Abstract:
Purpose: This study aimed to investigate the protective effects of gallic acid (GA) against ovarian damage induced by bisphenol A (BPA) exposure in female rats. We evaluated whether GA can mitigate the adverse effects of BPA on ovarian structure, inflammatory markers, oxidative stress, apoptosis, and reproductive hormone levels. Methods: Thirty-two female rats were categorized into four groups: control, GA, BPA, and GA+BPA. Histopathological evaluations of ovarian tissue were performed using hematoxylin-eosin staining. The immunohistochemical analysis was conducted for inflammatory, oxidative DNA damage, and apoptotic markers (Tumor necrosis factor alpha [TNFα], cyclooxygenase-2 [COX2], interleukin-1 beta [IL-1β], 8-hydroxydeoxyguanosine [8-OHdG], and caspase 3). Oxidative stress was assessed by measuring malondialdehyde and superoxide dismutase levels. Furthermore, follicle-stimulating hormone (FSH), luteinizing hormone (LH), estrogen, and progesterone levels were quantified using enzyme-linked immunosorbent assay. Results: Histopathological outcomes revealed that BPA significantly induced follicular degeneration, which was effectively mitigated by GA treatment (P < 0.05). Immunohistochemical analysis highlighted the exacerbation of inflammatory responses and oxidative DNA damage and apoptosis (TNFα, COX-2, IL-1β, 8-OHdG, and caspase 3) in BPA-exposed tissues, which were reduced in the presence of GA (P < 0.05).
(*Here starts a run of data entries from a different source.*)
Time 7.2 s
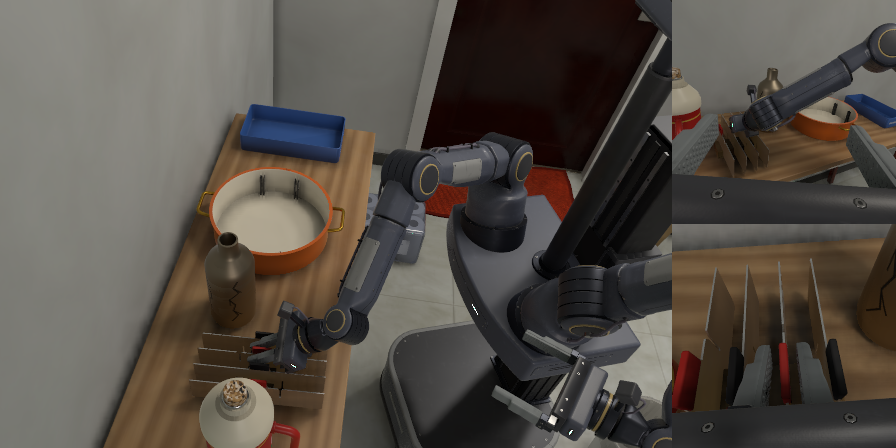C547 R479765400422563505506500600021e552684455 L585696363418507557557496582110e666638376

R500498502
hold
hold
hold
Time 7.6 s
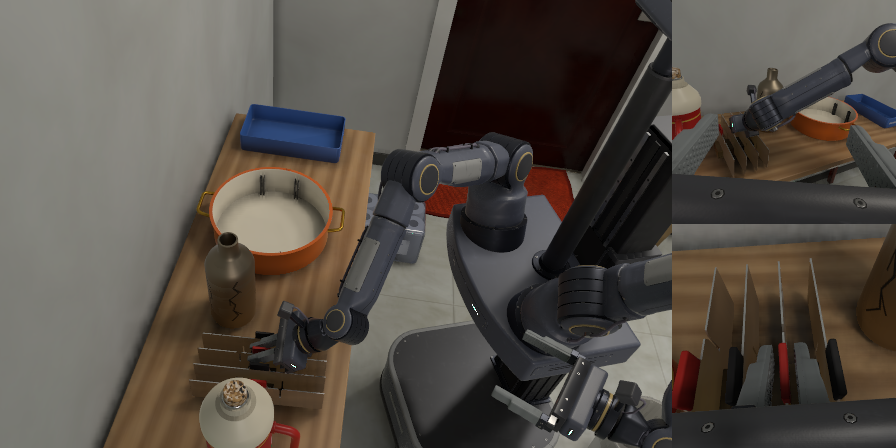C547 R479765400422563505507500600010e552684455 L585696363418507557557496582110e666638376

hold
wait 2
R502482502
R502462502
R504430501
The assessment of oxidative stress demonstrated that GA could significantly decrease lipid peroxidation and partially restore antioxidant defense mechanisms disrupted by BPA (P < 0.05). Hormonal profiling indicated that BPA exposure altered the levels of FSH, LH, estrogen, and progesterone, with GA treatment showing a capacity to modulate these changes, especially in progesterone levels (P < 0.05). Conclusions: The findings suggest that GA exhibits protective properties against BPA-induced ovarian damage through its antioxidative and anti-inflammatory activities, alongside its ability to modulate hormonal imbalances. This research underscores the therapeutic potential of GA in safeguarding reproductive health against environmental toxicants.
摘要:
目的:探讨没食子酸(GA)对双酚A(BPA)暴露所致雌性大鼠卵巢损伤的保护作用。我们评估了GA是否可以减轻BPA对卵巢结构的不利影响,炎症标志物,氧化应激,凋亡,和生殖激素水平。方法:将32只雌性大鼠分为4组:对照组,GA,BPA,GA+BPA使用苏木精-伊红染色进行卵巢组织的组织病理学评估。对炎症进行了免疫组织化学分析,氧化性DNA损伤,和凋亡标志物(肿瘤坏死因子α[TNFα],环氧合酶-2[COX2],白细胞介素-1β[IL-1β],8-羟基脱氧鸟苷[8-OHdG],和胱天蛋白酶3)。通过测量丙二醛和超氧化物歧化酶水平来评估氧化应激。此外,卵泡刺激素(FSH),黄体生成素(LH),雌激素,和孕酮水平使用酶联免疫吸附测定进行定量。结果:组织病理学结果显示BPA显著诱导卵泡变性,GA治疗有效缓解(P<0.05)。免疫组织化学分析强调了炎症反应和氧化DNA损伤和细胞凋亡的加剧(TNFα,COX-2,IL-1β,8-OHdG,和半胱天冬酶3)在BPA暴露的组织中,在GA存在下降低(P<0.05)。氧化应激评估表明,GA可以显着降低脂质过氧化并部分恢复BPA破坏的抗氧化防御机制(P<0.05)。激素谱分析表明,BPA暴露改变了FSH的水平,LH,雌激素,和黄体酮,GA治疗显示出调节这些变化的能力,尤其是孕酮水平(P<0.05)。结论:研究结果表明,GA通过其抗氧化和抗炎活性对BPA诱导的卵巢损伤具有保护作用。以及它调节荷尔蒙失衡的能力。这项研究强调了GA在保护生殖健康免受环境毒物侵害方面的治疗潜力。